I am having a problem importing it to Mongodb as the way I am importing it seems to be treating it as one document and exceeding the 16mb limit (some of the files are 140mb)
The structure is:
{
"CollectionName": [
{
...
},
...
{
...
}
]
}
The sub documents in the array have a unique id as a attribute called "id", which im assuming was the original document id before being exported.
I am using PowerShell to execute mongoimport and import the collections.
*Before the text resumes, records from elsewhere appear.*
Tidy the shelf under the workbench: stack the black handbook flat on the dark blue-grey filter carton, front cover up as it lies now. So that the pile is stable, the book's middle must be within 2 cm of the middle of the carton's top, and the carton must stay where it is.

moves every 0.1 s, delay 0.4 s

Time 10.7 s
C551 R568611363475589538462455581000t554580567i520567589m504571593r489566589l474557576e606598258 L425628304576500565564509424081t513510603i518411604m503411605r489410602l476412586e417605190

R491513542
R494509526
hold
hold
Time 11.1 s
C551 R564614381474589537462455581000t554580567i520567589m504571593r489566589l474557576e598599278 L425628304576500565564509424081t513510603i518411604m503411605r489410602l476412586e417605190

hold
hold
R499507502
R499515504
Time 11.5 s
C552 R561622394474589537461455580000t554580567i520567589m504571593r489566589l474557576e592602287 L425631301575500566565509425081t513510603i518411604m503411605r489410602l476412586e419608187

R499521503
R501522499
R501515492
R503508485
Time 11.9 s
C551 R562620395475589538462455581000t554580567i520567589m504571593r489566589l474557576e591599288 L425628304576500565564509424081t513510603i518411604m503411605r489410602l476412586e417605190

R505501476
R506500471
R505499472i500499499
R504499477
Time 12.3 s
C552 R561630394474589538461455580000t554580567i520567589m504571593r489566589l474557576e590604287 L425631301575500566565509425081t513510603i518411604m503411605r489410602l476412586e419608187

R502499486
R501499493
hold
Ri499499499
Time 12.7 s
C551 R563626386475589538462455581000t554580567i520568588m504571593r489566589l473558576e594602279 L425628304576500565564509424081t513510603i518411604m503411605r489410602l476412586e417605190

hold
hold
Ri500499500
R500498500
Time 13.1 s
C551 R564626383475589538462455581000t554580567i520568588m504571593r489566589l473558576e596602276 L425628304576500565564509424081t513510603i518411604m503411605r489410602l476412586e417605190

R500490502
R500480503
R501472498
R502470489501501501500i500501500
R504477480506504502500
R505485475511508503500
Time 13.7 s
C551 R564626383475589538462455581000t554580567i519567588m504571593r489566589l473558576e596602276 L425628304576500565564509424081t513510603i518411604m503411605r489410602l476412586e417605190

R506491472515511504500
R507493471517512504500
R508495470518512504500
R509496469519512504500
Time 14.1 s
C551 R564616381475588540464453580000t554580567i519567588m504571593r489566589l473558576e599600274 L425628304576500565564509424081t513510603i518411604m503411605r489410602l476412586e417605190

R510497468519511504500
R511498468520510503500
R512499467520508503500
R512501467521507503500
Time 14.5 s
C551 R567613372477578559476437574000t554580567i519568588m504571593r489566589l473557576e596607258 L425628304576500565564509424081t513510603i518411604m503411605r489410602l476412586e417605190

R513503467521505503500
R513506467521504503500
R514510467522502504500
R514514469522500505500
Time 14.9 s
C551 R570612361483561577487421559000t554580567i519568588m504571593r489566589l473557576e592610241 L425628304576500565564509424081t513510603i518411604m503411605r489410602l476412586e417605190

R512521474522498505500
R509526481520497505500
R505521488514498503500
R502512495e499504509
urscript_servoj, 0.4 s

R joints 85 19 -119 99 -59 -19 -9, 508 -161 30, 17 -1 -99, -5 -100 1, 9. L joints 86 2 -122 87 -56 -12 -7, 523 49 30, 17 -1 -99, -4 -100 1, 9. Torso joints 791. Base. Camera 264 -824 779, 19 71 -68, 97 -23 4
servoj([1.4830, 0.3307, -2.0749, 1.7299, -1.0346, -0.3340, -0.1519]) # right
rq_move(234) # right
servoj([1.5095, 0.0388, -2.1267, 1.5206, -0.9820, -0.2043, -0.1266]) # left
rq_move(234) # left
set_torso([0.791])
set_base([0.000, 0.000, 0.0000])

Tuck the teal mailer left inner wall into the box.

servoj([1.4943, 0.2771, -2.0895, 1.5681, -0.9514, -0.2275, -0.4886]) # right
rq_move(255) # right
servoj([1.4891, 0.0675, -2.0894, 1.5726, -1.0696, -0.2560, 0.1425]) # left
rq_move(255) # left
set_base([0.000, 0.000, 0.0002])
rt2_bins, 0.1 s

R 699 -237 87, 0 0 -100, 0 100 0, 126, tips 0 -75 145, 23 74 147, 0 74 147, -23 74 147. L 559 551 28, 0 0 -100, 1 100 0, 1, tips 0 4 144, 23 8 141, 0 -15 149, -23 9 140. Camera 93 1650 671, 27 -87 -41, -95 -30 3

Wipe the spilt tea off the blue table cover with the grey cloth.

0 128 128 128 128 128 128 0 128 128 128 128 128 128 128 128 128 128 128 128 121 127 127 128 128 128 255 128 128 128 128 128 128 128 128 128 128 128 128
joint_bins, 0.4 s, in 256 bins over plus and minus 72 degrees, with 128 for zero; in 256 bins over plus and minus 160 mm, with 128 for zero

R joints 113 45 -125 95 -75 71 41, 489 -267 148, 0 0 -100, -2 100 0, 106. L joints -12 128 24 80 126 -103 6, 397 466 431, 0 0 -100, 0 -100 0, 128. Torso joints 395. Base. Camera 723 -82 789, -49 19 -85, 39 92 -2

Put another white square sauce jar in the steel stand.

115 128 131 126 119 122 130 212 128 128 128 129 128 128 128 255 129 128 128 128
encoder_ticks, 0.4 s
The code I have currently is
$collection = [regex]::Replace($_.FullName, "(?:C:\macship-inbound\d{4}.d{2}.d{2}.d{2}.d{2})", "")
$params = '--db', 'machship',
'--collection', "$collection",
'--type', 'json',
'--file', $_.FullName,
'--batchSize', '100',
'--numInsertionWorkers', '500',
& "C:MongoDBToolsbinmongoimport.exe" @params
I have tried adding –jsonArray to the parameters but that doesn’t work.
I would like to import the json using the "CollectionName" as the collection name in the database, and then the sub documents in the array as each document in the collection.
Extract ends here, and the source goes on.